Gerente continua na mesma empresa após 20 anos e sonha com carreira

por Silvia Pimentel
fotos por Newton Santos

O primeiro  emprego a gente nunca esquece. Ainda mais quando é único. É o caso do gerente da loja do McDonald’s da Praça Panamericana (zona oeste de São Paulo), Fábio Roberto de Lima, que ingressou na empresa como atendente de lanchonete aos 15 anos. Hoje com 35, ele comanda uma equipe de jovens e almeja subir mais um degrau em sua carreira, passando a atuar na área de consultoria dentro da mesma empresa.  “Gosto muito do que faço porque o trabalho é desafiante, além de poder contar com um plano de carreiras interessante”, diz.

Tudo começou quando o então estudante do primeiro ano do ensino médio decidiu procurar um trabalho.  Ao participar de um processo seletivo em março de 1994, e de ser aprovado, Lima começou a atuar na loja da Rua Augusta. Dois anos depois, veio a primeira promoção, quando passou ao cargo de coordenador de equipe, o primeiro degrau de nível gerencial no McDonald’s. O cargo atual de gerente  veio depois de vários treinamentos, em 2011.

Fábio Roberto de Lima McDonald's gerente primeiro emprego

O primeiro emprego é algo desafiador também para quem contrata. Da primeira oportunidade de trabalho aberta para Lima até os dias atuais, muita coisa mudou.  E nesse intervalo de duas décadas, a internet, por exemplo, fez toda a diferença, pois abriu outras portas e oportunidades interessantes para quem procura emprego pela primeira vez.

Preparando-se para o mercado
“Hoje, não é mais possível a um candidato ao primeiro emprego apontar  a falta de dinheiro por não feito um curso de línguas, quando existem vários cursos de inglês grátis na internet”, explica o diretor da Associação Brasileira de Recursos Humanos (ABRH), Luiz Edmundo Rosa.  Além de uma boa apresentação na primeira entrevista, é preciso se preparar para o mercado, o que inclui conhecer bem a empresa onde se quer trabalhar. Do outro lado, o contratante tem a missão de detectar talentos que agreguem valor à empresa. E como fazer isso sem qualquer referência ou histórico de trabalho anterior?

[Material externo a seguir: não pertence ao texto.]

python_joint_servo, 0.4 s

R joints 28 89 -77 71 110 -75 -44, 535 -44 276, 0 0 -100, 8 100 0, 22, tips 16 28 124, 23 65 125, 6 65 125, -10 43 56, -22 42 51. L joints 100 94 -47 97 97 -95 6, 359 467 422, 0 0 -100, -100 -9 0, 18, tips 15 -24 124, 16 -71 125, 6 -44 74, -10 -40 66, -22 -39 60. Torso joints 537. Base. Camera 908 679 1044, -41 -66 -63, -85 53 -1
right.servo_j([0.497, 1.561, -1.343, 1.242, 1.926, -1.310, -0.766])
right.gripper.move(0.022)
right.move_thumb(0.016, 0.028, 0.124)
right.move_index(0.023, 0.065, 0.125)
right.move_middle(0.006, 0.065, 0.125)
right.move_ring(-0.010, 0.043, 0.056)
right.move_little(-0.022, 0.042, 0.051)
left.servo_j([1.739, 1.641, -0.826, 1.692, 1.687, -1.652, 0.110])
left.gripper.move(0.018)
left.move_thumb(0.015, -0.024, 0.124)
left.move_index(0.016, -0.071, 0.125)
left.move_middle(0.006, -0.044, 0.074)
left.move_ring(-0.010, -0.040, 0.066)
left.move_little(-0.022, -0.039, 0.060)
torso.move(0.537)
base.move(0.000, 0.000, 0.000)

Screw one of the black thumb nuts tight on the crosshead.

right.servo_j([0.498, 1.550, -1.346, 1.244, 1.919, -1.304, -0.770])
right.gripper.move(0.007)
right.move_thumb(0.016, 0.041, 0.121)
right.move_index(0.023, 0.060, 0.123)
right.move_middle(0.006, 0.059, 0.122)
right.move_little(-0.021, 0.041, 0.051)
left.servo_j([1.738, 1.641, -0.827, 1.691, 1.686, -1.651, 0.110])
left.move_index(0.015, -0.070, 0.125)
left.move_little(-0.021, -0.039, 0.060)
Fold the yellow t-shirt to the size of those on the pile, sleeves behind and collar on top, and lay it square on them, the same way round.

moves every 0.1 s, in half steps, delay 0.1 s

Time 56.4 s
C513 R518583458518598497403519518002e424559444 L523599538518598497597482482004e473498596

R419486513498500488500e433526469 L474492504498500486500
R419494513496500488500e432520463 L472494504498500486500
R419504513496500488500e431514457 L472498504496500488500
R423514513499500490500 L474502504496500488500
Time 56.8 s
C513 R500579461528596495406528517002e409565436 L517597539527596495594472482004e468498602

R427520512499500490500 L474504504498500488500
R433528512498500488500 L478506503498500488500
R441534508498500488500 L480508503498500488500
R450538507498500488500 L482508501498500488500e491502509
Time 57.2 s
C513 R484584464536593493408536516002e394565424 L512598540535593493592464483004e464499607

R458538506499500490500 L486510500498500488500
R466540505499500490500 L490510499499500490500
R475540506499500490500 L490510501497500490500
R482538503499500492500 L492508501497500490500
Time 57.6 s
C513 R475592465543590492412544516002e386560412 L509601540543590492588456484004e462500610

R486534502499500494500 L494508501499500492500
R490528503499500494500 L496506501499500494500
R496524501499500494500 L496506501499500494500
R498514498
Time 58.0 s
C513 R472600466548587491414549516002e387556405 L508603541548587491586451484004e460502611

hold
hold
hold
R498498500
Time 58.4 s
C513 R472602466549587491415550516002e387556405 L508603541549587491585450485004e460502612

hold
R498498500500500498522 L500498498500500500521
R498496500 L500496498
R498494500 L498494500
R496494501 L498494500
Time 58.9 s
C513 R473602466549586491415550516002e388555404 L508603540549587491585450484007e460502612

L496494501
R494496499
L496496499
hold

De acordo com diretor da ABRH, na hora de contratar, as empresas cada vez mais analisam o grau de motivação e interesse já na primeira entrevista. Os entrevistadores querem saber, por exemplo, os feitos do jovem antes de pensar em procurar um emprego, como otimizou o tempo antes disso, se fez algum trabalho voluntário, se pratica esportes, se gosta de leitura. “O uso construtivo do tempo  na adolescência pesa muito na decisão de quem está contratando”, reforça o consultor.